Cluster Maintenance
Common Maintenance Commands
Starting a Cluster
Run the following command to start a cluster:
smit clstart
Then, configure the following parameters:
- Start Cluster Services on these nodes
Indicates the two cluster nodes to be started upon the cluster startup. The two nodes can be started one by one or at the same time.
- Startup Cluster Information Daemon
Indicates whether to start clinfoES upon the cluster startup. If this parameter is set to false, you cannot run the #/usr/sbin/cluster/clstat -a command to view cluster running status.
Check whether any errors occur during the cluster startup.
If any errors occur, stop the cluster first and then rectify faults based on error messages. Then, start the cluster again.
Stopping a Cluster
Run the following command to stop a cluster:
smit clstop
Then, configure the following parameters:
- Stop Cluster Services on these nodes
Indicates the cluster nodes to be stopped.

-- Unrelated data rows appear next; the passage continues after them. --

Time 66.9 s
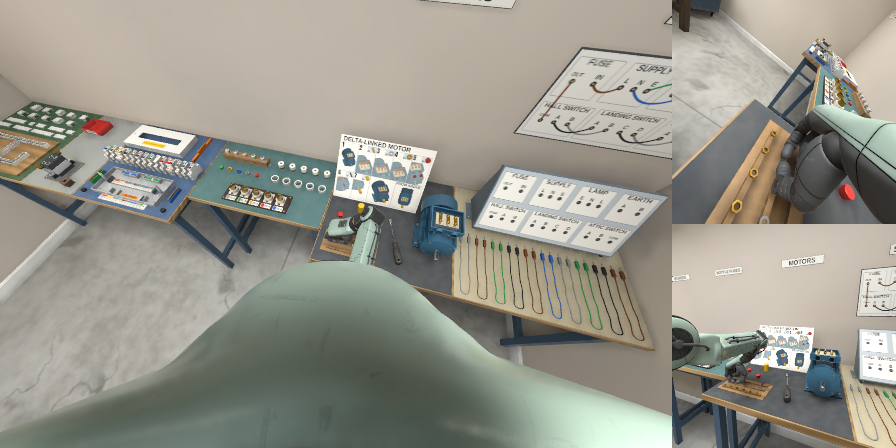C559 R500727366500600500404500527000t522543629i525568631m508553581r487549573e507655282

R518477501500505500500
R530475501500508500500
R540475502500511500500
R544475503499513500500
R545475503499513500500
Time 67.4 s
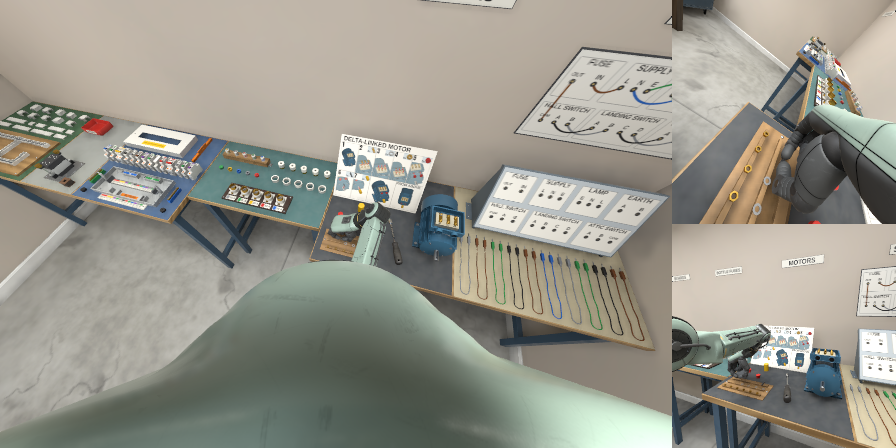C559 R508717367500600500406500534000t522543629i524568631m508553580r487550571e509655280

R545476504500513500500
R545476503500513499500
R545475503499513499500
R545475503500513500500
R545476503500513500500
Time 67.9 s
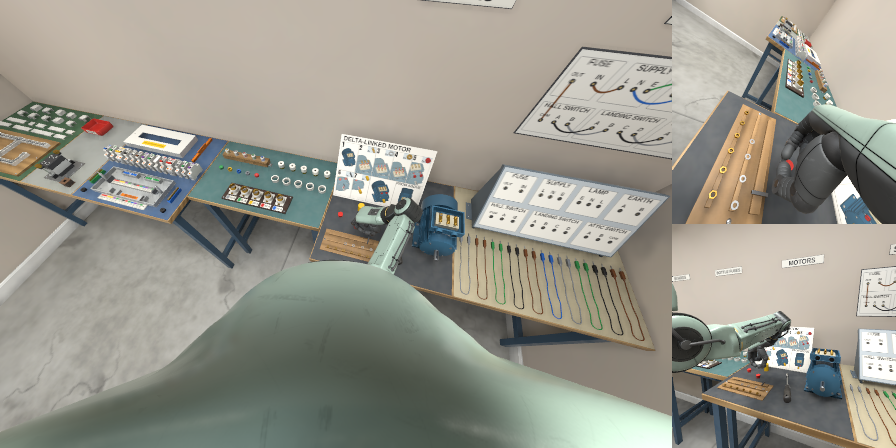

- Select an Action on Resource Groups
Indicates the mode to stop a cluster.
Possible values are bring resource groups offline (graceface), move resource groups (takeover), and unmanage resource groups (forced). The meaning of each value is as follows:
- bring resource groups offline
Stops the cluster on this node. The peer node is not affected.
- move resource groups
Stops the cluster on this node. The peer node takes resources from this node.
- unmanage resource groups
Forcibly stops HA on this node without releasing any resources. The peer node is not affected.
- bring resource groups offline
Checking Cluster Status
The cluster status includes the cluster process status and cluster service status. Perform the following steps to check the cluster status:
- Check the cluster process status on nodes. The command syntax is as follows:
lssrc -g cluster
The command output is as follows:
Figure 10-1 Cluster process status - Check the cluster service status on nodes. The command syntax is as follows:
#/usr/sbin/cluster/clstat -r 2 -a
In this command, 2 indicates the display of current status every 2 seconds.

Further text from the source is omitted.